A política em ruínas

FERNANDO DE BARROS E SILVA
Editor-adjunto de Opinião

Faltam poucos dias para o encerramento da propaganda eleitoral pela TV. Alguns a chamam, inapropriadamente, de horário político. Deve ser a título de cortesia.
Saltamos da censura oficial imposta aos candidatos no período do regime militar à era da ditadura da publicidade midiática, sem termos passado pelo aprendizado democrático. Trocamos Armando Falcão por Duda Mendonça.
O primeiro sintetizava em sua figura carrancuda uma época cinzenta em que, no seu bordão, não havia nada a declarar. O segundo, conforme relata uma revista famosa que o transformou recentemente em tema de capa, é simpático, falante, consome livros de auto-ajuda de forma voraz e, quando o stress ameaça derrubá-lo, se estica num divã em seu escritório para relaxar ouvindo música new age. O homem do passado e o homem do futuro -símbolos de duas épocas.
Nos tempos da farda, o problema estava em anular qualquer oposição cassando qualquer palavra que pudesse pôr em risco a legitimidade fajuta de um regime de força. Hoje, sob a batuta dos magos da urna -os publicitários-, a censura é branca, opera por multiplicação de imagens e palavras, por um excesso de mensagens, discursos e pirotecnias que criam uma espécie de balbúrdia entrópica, onde tudo tende a se indiferenciar e anular reciprocamente.
É curioso ver como a política evaporou do horizonte. Não é possível reconhecer nas campanhas quaisquer diferenças ideológicas ou divergências programáticas entre os candidatos. Essas estão por assim dizer ilhadas em siglas nanicas, cujos representantes assumem aos olhos do espectador um aspecto quixotesco. São tipos como Chapolim, a versão latina e subnutrida do super-homem.
Os programas eleitorais se dirigem cada vez mais ao consumidor privado -e usam as técnicas habituais da publicidade para aliciá-lo. Na época em que a política se tornou um ramo do marketing e, além disso, tem um quê de diversionismo de massas, não faz mesmo muito sentido apelar à consciência do cidadão.
Pode parecer um certo exagero, mas a própria noção do que seja um cidadão está se tornando peça de museu.
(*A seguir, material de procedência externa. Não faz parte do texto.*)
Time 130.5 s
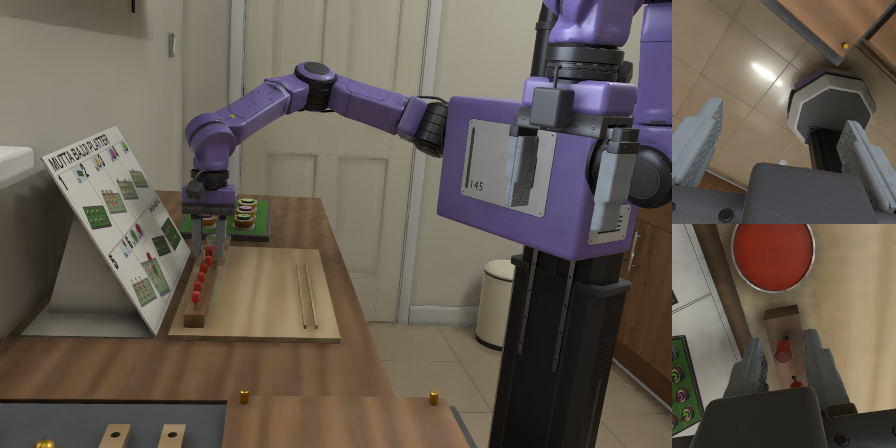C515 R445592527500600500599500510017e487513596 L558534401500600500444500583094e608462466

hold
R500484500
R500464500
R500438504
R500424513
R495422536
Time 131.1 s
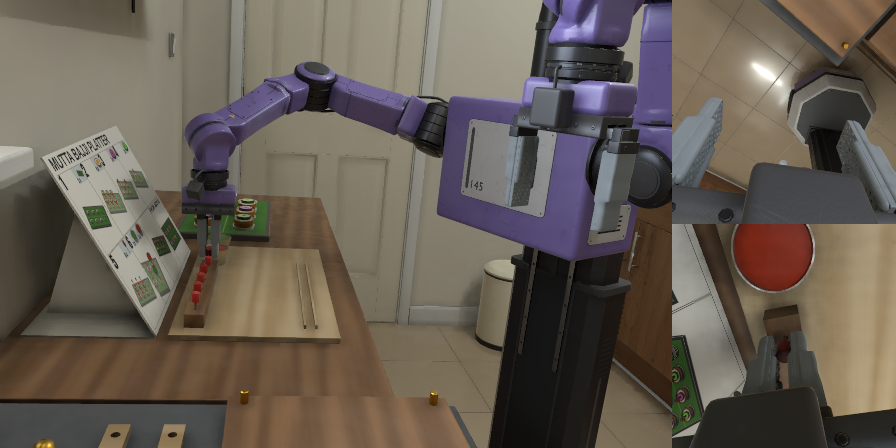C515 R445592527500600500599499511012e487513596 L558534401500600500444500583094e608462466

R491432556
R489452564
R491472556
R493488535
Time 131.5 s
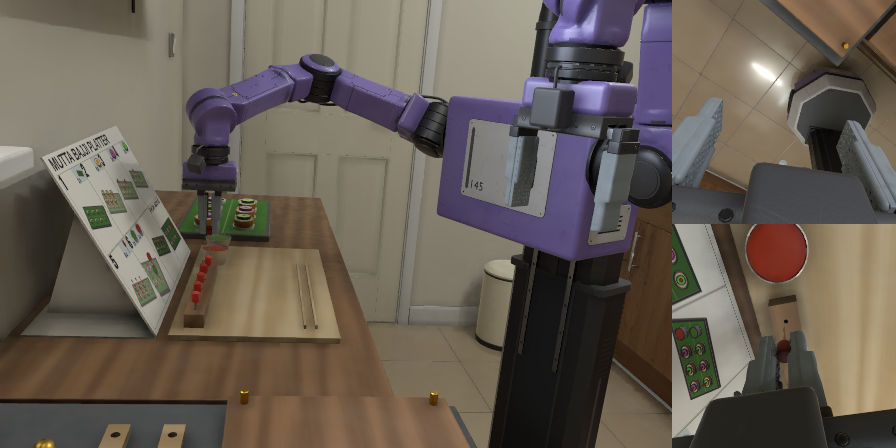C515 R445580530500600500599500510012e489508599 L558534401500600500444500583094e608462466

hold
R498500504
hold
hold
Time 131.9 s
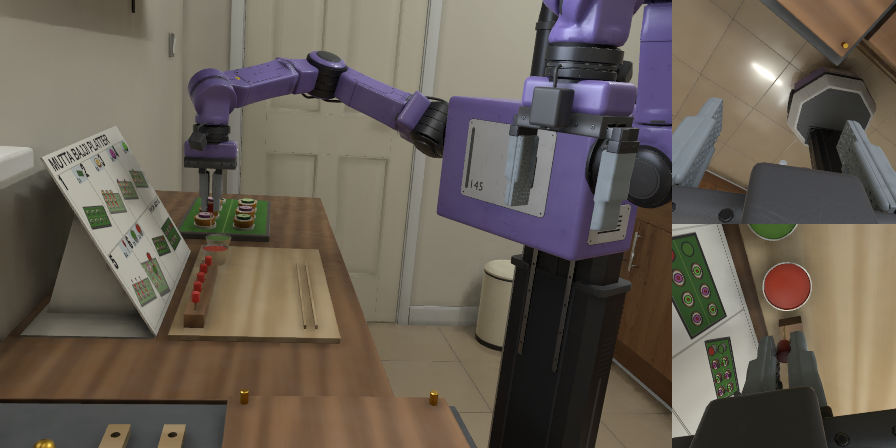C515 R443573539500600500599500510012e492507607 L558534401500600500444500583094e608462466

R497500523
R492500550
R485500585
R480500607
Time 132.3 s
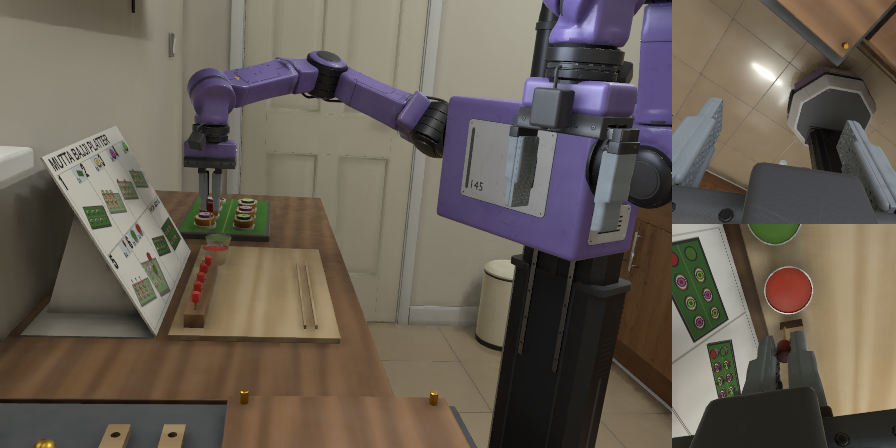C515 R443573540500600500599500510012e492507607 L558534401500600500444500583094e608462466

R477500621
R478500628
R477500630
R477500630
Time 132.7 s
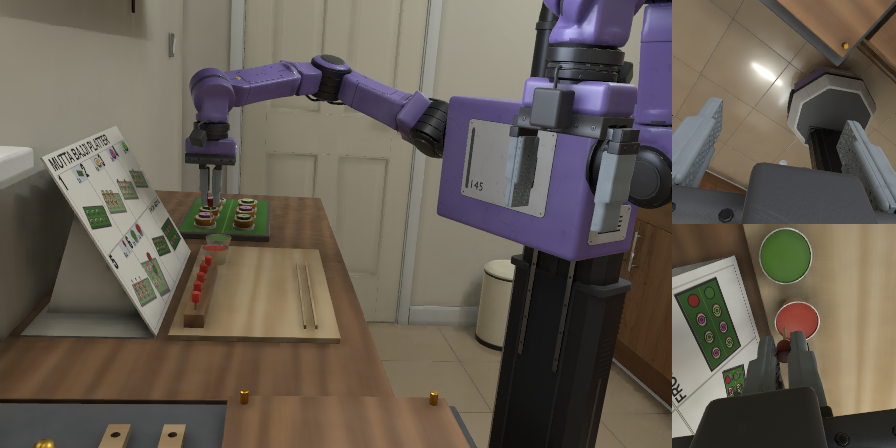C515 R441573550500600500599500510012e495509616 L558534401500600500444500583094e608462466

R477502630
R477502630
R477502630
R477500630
Recentemente, uma ministra de Estado do atual governo escreveu um artigo na seção "Tendências/Debates" desta Folha cujo título era "O brasileiro como cliente". Isto é, o Estado agora é visto como uma empresa (enxutinha, obviamente) e o cidadão como um cliente que compra os seus serviços. A idéia de que a administração pública é -deveria ser- um instrumento de garantia de direitos coletivos e de distribuição de renda (via impostos por exemplo) foi substituída pela visão privatista do Estado e do cidadão.
A contrapartida dessa despolitização, da redução da política à administração privada das coisas, é a estetização da política. O fascismo abusou desse recurso, como se sabe. A publicidade televisiva o recicla e potencializa. Despolitização e estetização temperam em doses igualmente hiperbólicas a campanha de TV de um certo candidato ao Senado por São Paulo, para ficar apenas num exemplo didático.
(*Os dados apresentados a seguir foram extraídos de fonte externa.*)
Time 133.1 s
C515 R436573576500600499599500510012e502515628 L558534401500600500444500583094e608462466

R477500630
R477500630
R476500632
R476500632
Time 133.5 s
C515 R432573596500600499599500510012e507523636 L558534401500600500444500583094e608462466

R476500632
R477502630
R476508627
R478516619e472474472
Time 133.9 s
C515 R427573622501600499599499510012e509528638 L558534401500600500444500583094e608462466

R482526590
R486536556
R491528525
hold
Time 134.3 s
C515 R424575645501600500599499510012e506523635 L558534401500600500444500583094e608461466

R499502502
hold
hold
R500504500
Não foi à toa que um grande jornalista francês, Ignacio Ramonet, autor do livro "Geopolítica do Caos" (disponível em português pela coleção "Zero à Esquerda", da editora Vozes), inventou o neologismo "era globalitária" para caracterizar os dias que correm. Diz ele que o novo totalitarismo -o dos mercados e da lógica inexorável da economia- não precisa mais sufocar seus opositores, censurar a imprensa, impedir o livre funcionamento das instituições. Pelo contrário, ele as estimula na medida exata em que toda essa ilusão democrática vai perdendo capacidade de se constituir num contrapeso ao curso autodestrutivo do capitalismo. Para pensar na cama, como diz o outro.
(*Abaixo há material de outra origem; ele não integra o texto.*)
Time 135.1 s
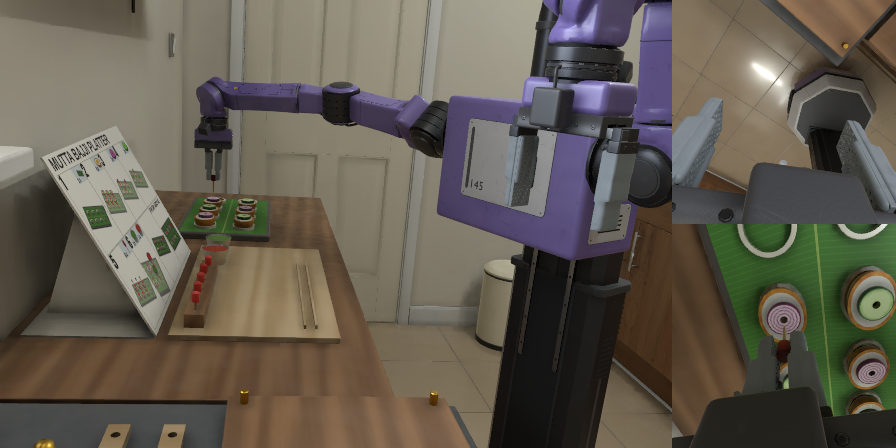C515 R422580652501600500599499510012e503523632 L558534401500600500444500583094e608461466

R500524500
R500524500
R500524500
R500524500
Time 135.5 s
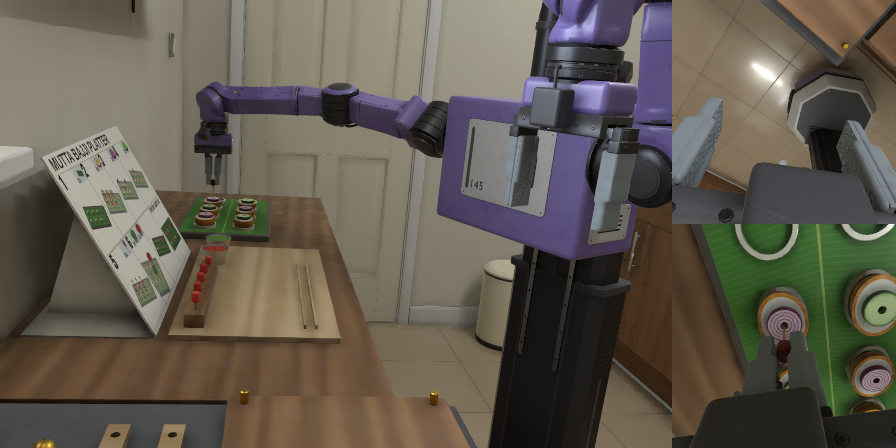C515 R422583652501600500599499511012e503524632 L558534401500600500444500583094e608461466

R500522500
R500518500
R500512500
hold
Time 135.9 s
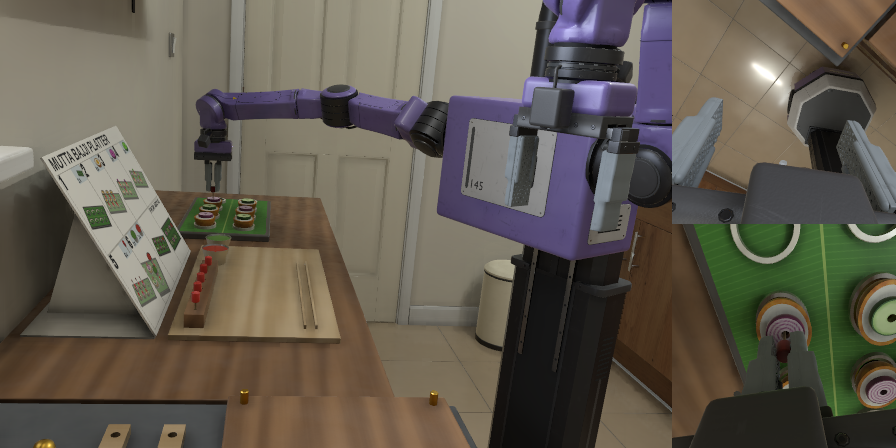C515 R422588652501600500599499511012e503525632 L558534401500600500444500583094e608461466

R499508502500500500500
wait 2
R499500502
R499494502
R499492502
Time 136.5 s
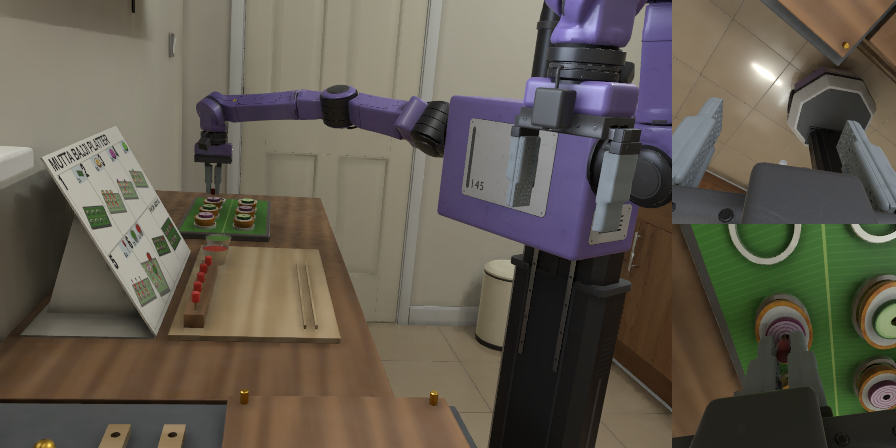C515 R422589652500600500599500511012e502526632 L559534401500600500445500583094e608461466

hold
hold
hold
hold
Momento cultural de Hebe Camargo na última segunda-feira: um certo grupo musical chamado "Fat Family" foi ao seu programa. Eram seis ou sete, todos negros, gordos, imensos e felizes. Hebe, depois de puxar a barba de um deles e dizer que o pêlo era duro, pediu a todos que exibissem os dentes diante da platéia, porque os dentes dos negros eram lindos, uma gracinha. Dito e feito: todos mostraram sorridentes e dóceis suas gengivas às câmeras. Herança colonial também é isso. Lembranças da senzala. Vindo de quem vem, não é novidade.